Quietly, I stared up at him wide, teary eyes before flinching away and hiding my face as the warm liquid slid down my cheeks.

“Please don’t do this to me.” I whispered and he leant down again, kissing me softly as I entwined my fingers into his hair. I pulled back. "It's Christmas Eve..." I begged, unable to keep myself from falling back into him.

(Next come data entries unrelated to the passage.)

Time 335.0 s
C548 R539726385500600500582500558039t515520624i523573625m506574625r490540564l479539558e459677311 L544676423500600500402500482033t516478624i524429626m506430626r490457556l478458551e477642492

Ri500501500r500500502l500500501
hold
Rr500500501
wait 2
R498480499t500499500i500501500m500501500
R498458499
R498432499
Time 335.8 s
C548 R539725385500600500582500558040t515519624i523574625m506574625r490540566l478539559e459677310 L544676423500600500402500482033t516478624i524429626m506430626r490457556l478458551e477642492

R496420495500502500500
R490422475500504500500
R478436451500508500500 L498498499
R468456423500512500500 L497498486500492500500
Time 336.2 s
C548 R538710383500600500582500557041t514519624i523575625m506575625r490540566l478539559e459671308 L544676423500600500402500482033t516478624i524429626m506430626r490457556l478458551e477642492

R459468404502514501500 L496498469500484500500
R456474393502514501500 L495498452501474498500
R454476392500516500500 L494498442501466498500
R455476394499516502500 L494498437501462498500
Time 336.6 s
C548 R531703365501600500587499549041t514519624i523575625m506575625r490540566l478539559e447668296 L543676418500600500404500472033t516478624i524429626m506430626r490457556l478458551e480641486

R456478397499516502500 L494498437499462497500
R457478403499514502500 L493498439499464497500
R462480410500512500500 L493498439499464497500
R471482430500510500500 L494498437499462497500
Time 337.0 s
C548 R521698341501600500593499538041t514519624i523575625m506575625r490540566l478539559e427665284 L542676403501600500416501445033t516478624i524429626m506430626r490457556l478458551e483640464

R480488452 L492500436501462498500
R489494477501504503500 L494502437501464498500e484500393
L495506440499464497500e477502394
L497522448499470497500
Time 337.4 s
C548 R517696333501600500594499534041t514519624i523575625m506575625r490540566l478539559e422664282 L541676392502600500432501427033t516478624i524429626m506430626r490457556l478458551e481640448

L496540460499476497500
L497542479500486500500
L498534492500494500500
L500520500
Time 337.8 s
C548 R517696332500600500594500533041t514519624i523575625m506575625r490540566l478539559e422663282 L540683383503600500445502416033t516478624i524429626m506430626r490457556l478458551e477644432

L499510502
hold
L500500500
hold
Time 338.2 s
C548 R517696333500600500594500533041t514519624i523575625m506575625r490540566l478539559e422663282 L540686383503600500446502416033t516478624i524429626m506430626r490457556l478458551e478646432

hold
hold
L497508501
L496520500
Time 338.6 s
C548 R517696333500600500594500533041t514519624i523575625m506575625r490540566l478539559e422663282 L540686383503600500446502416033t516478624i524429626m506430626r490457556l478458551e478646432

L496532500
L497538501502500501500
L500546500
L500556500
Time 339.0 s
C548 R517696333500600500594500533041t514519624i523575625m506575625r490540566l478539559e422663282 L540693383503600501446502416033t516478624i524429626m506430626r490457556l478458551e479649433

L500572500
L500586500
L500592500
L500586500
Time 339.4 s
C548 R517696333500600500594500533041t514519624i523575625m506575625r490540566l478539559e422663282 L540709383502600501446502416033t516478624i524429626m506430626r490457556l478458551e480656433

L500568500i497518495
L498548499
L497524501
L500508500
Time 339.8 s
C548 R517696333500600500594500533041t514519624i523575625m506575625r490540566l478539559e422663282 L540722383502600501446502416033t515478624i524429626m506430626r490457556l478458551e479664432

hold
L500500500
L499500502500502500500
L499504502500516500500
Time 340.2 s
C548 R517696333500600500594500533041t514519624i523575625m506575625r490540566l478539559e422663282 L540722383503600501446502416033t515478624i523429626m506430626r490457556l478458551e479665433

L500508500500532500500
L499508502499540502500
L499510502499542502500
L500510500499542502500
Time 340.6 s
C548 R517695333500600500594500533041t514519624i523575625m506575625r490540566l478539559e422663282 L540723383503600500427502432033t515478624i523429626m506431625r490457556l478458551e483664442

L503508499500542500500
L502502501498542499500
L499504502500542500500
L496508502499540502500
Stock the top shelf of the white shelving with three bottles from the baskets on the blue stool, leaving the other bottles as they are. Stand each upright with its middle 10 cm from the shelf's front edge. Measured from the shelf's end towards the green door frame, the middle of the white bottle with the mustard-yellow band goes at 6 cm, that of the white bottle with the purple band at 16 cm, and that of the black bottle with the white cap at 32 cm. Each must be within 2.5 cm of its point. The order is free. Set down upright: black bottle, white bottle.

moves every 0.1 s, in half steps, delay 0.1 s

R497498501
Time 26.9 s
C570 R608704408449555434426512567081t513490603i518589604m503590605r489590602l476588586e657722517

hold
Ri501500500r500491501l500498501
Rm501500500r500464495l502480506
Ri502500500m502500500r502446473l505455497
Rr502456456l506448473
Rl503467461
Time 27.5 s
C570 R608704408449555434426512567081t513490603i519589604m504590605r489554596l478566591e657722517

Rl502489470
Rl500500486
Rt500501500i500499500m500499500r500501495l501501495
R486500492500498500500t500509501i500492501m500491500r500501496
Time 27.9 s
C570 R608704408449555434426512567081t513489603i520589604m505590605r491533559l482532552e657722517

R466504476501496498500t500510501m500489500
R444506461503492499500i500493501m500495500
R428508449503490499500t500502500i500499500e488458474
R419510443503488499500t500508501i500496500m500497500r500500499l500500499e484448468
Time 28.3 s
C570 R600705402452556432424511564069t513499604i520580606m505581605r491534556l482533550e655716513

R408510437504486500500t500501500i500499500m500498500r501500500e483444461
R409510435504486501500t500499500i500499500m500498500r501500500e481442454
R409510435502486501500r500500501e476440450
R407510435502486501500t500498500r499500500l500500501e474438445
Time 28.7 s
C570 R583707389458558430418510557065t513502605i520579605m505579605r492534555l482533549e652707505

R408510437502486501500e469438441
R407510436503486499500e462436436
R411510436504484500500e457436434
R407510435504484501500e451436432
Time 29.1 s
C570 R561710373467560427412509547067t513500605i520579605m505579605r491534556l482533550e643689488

His tongue brushed mine and I tried to stop crying as I gripped harder, trying to keep him as close to me as I physically could.

“I have to go, Min.” He broke away, untangling my fingers from his longing hair. “We’ll see each other at school, you know?”

“George...” I watched him as he got up, curling myself into a little ball and staring at him from over my knees. "If you leave me now, you're just confirming the fact that you're a selfish prat." I sniffed at him, and I knew he wanted to laugh at my over-indulgence.

He managed to smile awkwardly before slipping on a dirty old shirt and falling backwards onto my bedroom rug. I was too upset to even find the humour in his accidental clumsiness as he apparated out of my room for what seemed to be forever, taking that old rug with him.